Es cierto que faltan lectores en Bolivia, y eso no es fruto de la ausencia de buenos escritores sino de que la mayoría de los lectores casi los menosprecia. En general se opina que en nuestra literatura no existen grandes autores que puedan llamar la atención fuera del país, pero en la mayoría de las veces esto se dice porque no se valoran y no se valoran porque no se conocen. No hay ningún incentivo para que los jóvenes se dediquen a la lectura responsable. Eso viene por frustraciones de los sistemas educativos que, al parecer, no son los más atinados desde hace mucho tiempo.

Otra causa es que casi no hay crítica en Bolivia, y la que hay se ha esterilizado. Yo fui uno de los que más crítica escribió en su momento, por amor a la literatura. La gente no se atreve ahora porque es complicado valorar el esfuerzo de los demás y también porque existen una serie de intereses personales y entre colectivos, y como el ambiente es pequeño, nos conocemos todos. No se hace crítica no por abandono ni por desconocimiento, es por un desánimo que nace de la carencia de amor y dedicación por la literatura. No se puede ser un buen carpintero si no se ama la madera.

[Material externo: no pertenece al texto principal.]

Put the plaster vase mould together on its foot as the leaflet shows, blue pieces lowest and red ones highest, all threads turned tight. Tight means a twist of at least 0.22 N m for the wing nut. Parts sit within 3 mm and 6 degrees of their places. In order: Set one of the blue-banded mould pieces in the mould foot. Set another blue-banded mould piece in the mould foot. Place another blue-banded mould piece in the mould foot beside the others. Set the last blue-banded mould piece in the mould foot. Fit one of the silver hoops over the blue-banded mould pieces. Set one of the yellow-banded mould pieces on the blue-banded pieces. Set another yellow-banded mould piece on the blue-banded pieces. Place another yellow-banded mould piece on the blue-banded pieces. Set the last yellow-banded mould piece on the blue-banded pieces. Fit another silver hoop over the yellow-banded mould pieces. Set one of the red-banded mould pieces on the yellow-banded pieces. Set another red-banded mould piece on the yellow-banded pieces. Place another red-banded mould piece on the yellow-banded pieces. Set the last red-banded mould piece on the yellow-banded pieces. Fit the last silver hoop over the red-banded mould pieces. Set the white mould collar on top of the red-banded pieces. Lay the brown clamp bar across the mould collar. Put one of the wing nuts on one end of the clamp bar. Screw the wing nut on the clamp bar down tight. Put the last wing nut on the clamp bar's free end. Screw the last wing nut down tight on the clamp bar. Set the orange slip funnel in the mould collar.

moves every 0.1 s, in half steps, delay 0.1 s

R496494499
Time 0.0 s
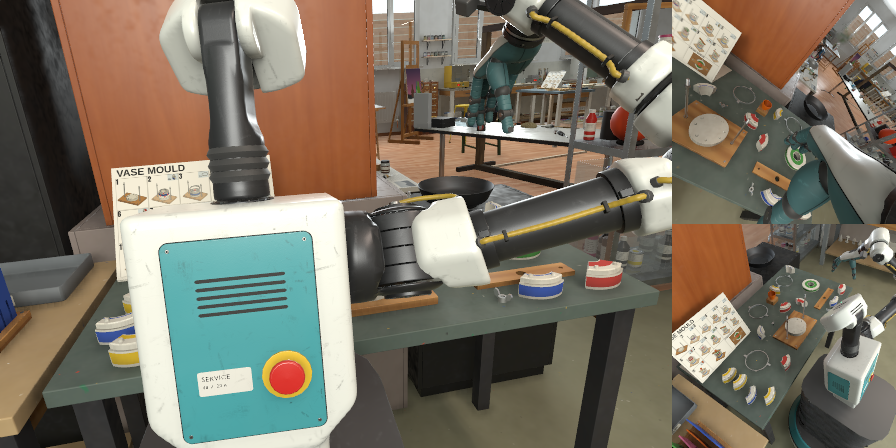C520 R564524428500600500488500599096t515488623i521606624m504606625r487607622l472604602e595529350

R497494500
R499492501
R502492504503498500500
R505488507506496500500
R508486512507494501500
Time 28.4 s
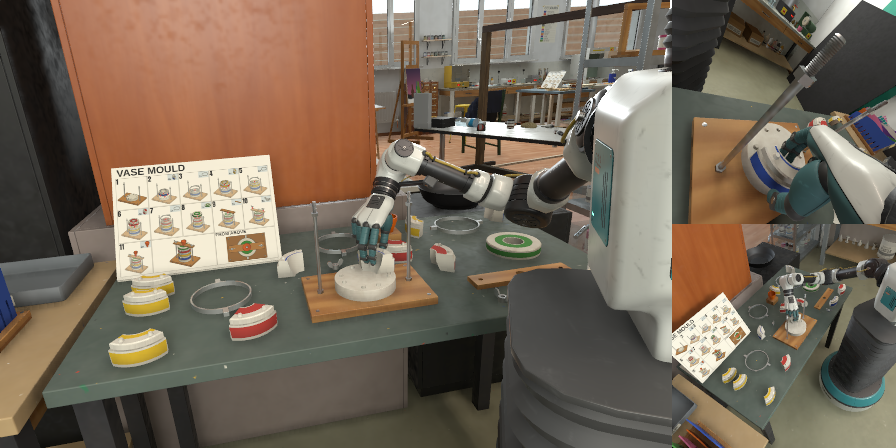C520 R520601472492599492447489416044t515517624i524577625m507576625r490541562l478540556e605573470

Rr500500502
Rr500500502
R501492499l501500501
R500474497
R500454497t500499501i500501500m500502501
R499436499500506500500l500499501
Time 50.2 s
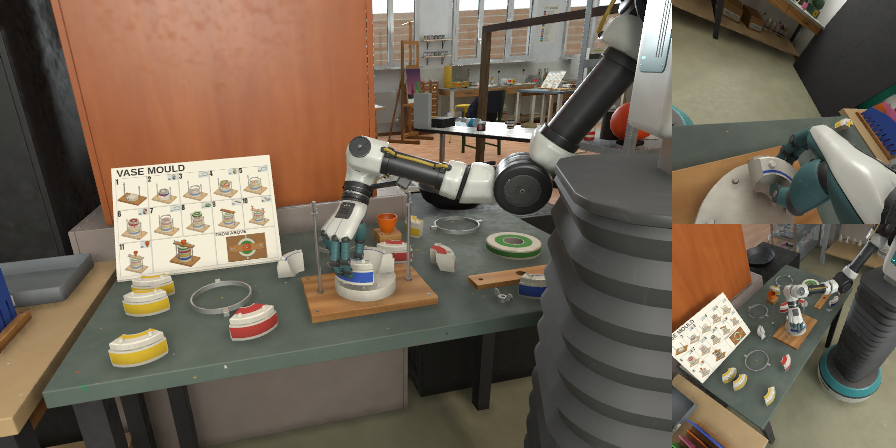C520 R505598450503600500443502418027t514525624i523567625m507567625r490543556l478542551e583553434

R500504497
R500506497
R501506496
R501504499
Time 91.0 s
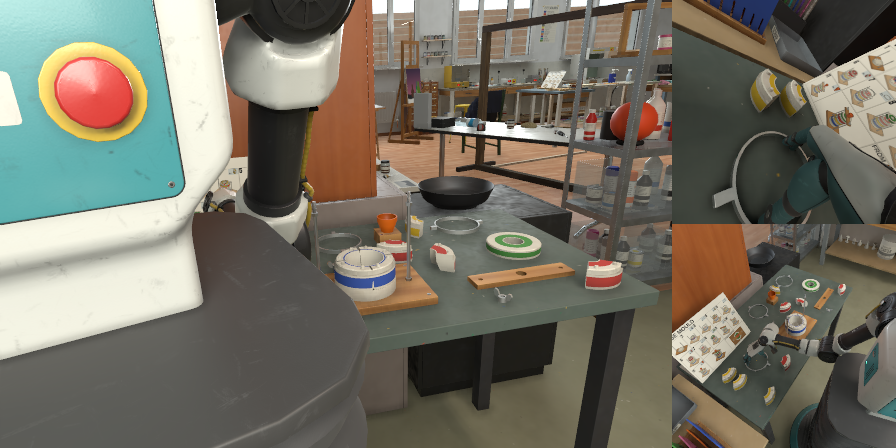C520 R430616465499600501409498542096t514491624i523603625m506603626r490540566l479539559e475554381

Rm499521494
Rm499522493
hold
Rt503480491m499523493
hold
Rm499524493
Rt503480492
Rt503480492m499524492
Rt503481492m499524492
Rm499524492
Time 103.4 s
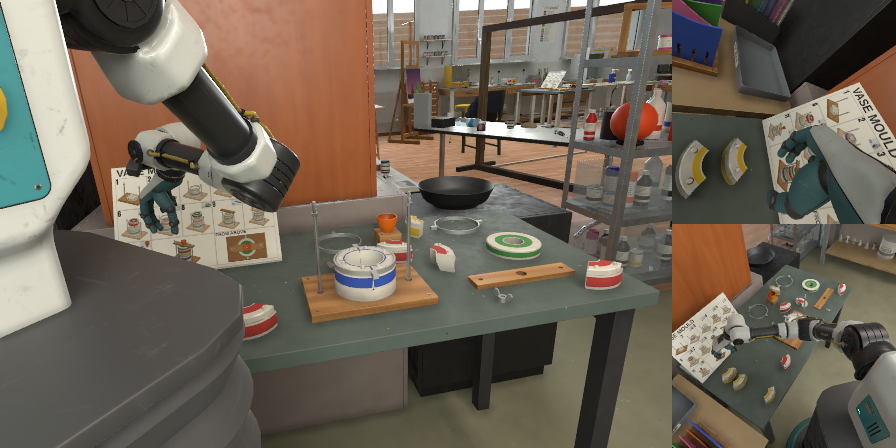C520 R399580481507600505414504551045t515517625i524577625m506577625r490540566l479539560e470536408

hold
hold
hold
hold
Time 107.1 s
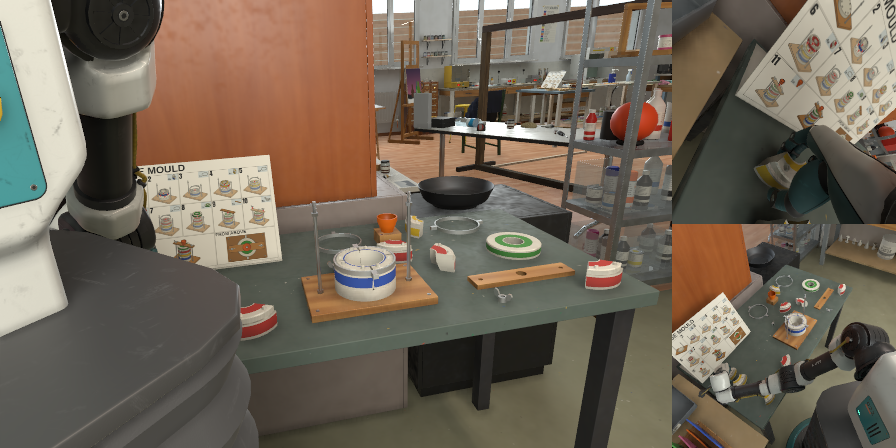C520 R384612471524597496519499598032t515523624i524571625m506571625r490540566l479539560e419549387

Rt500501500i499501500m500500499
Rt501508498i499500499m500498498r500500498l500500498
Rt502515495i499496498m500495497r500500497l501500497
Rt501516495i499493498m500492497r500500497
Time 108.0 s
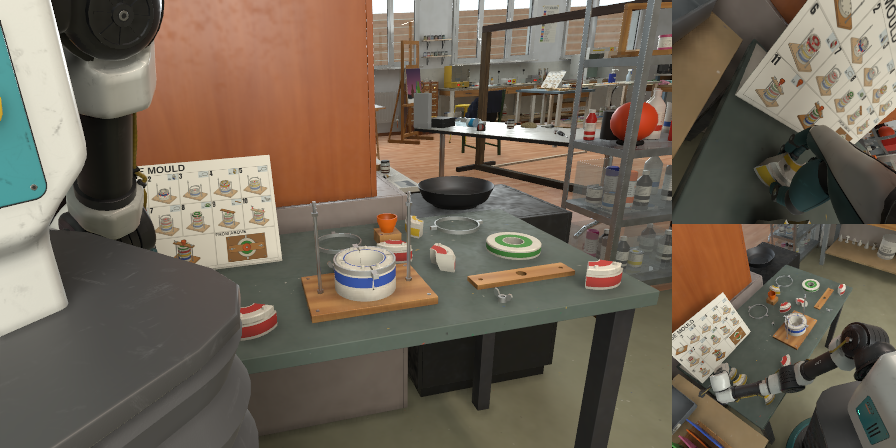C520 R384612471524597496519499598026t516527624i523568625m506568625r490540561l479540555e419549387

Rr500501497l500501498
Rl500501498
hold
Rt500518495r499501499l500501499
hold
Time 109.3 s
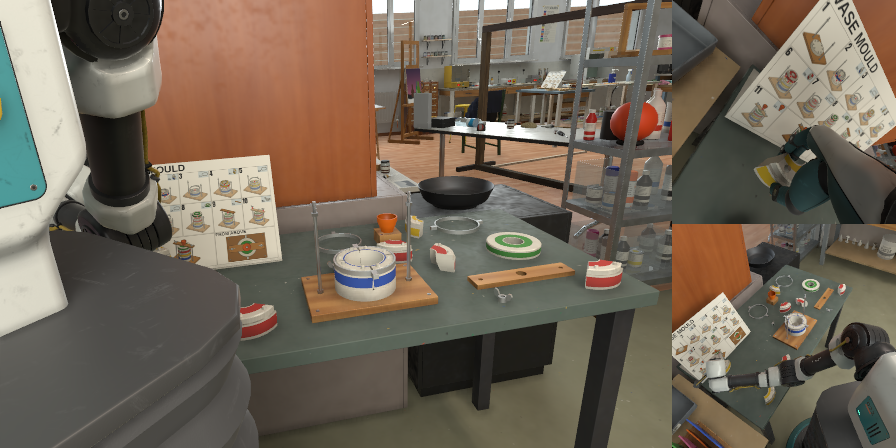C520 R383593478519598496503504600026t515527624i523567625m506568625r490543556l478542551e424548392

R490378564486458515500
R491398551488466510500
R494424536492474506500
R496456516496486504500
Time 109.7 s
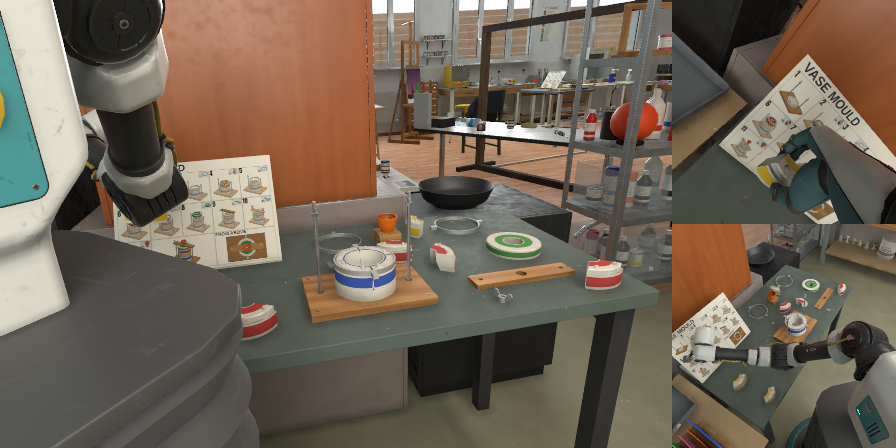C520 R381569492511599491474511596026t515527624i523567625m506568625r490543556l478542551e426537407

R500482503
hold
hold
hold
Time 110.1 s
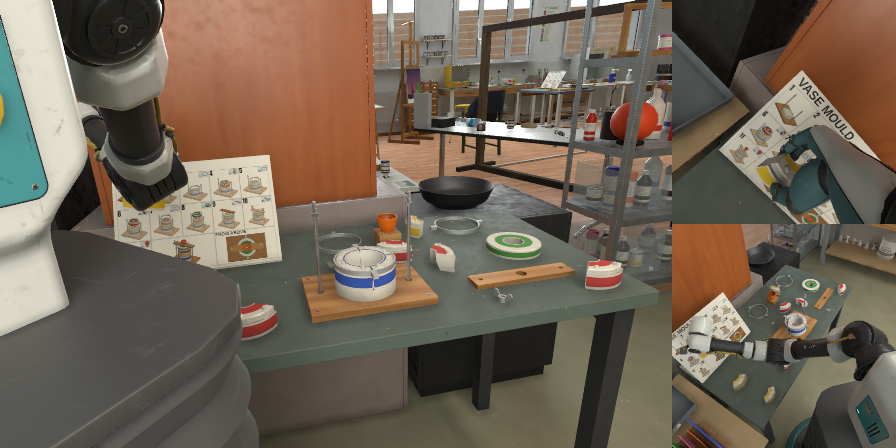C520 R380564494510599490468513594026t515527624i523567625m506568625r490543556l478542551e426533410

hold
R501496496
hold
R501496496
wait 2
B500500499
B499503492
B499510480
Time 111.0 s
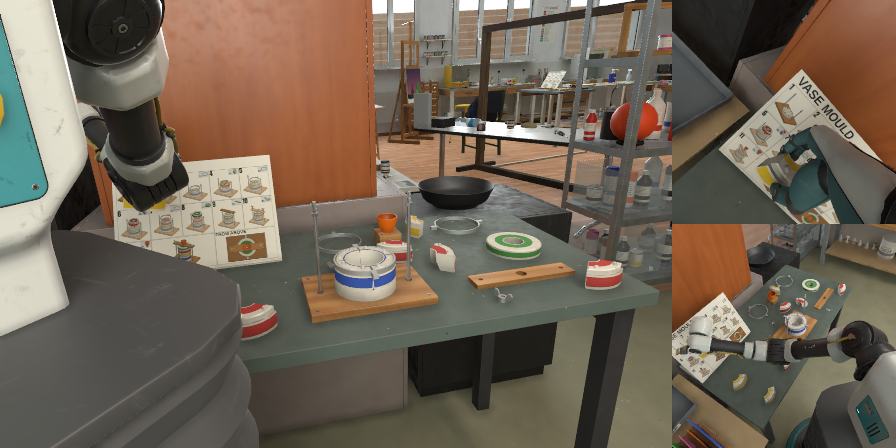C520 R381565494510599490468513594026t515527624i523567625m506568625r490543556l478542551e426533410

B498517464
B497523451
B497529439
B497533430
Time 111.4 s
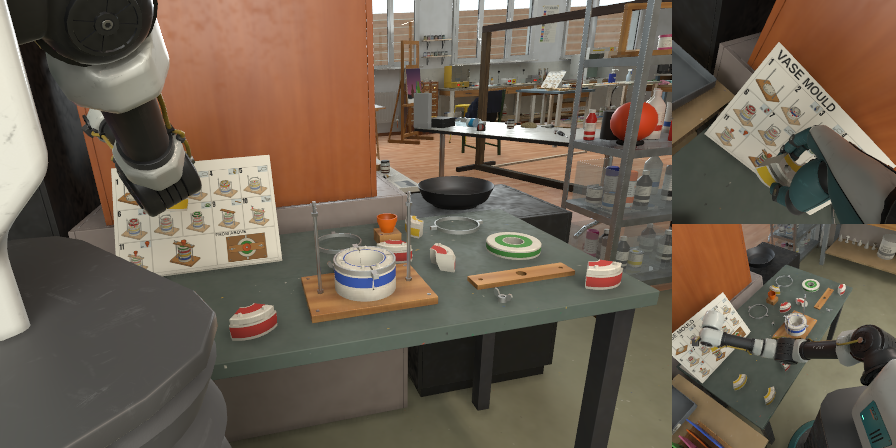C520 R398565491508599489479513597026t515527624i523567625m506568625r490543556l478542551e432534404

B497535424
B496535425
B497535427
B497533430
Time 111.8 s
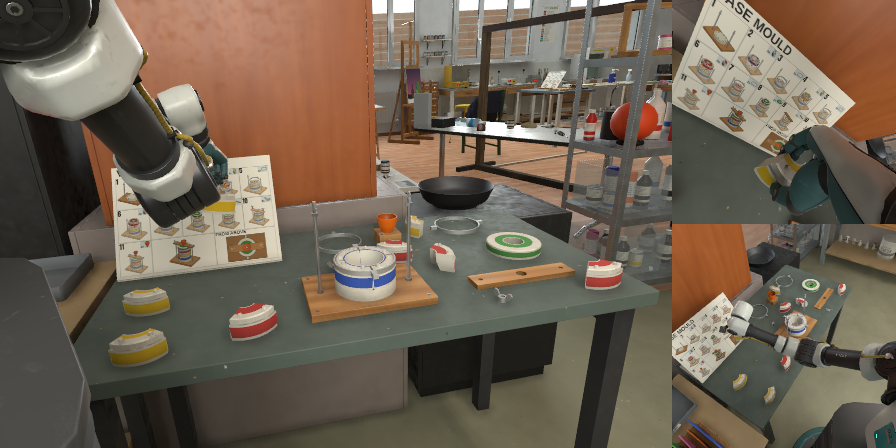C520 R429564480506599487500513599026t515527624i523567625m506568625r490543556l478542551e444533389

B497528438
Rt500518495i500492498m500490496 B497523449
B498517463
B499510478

— ¿Es usted el mayor experto en cuento boliviano?

Soy un estudioso apasionado del cuento boliviano. Siempre he tenido una especie de enamoramiento por el cuento, he escrito mucho cuento pero aún más he leído. Tengo una colección completa de libros de cuentos bolivianos que no existe en ninguna biblioteca, ni en la universitaria, que es la mejor. He escrito sobre su nacimiento, desarrollo y las diversas actitudes de los cuentistas bolivianos, y la biblioteca universitaria de Buenos Aires me solicitó expresamente y me publicó dos antologías. Ahí me animé a escribir unos cuatro o cinco cuentos con temáticas de toda índole.

— ¿Por qué dedica uno toda una vida a escribir?

La única recompensa que hay es simplemente la del procesamiento libre y sin ligaduras para poder expresar el sentimiento que tiene uno por las cosas de la vida. Todo ese contenido de expresión tiene una resonancia en el orden personal, no de jactancia ni pretensiones, sino de satisfacción por hacer algo en la vida. Seguramente un carpintero tiene un goce igual al hacer una buena silla que nosotros al hacer un buen soneto. Y no es poco conseguir la autosatisfacción.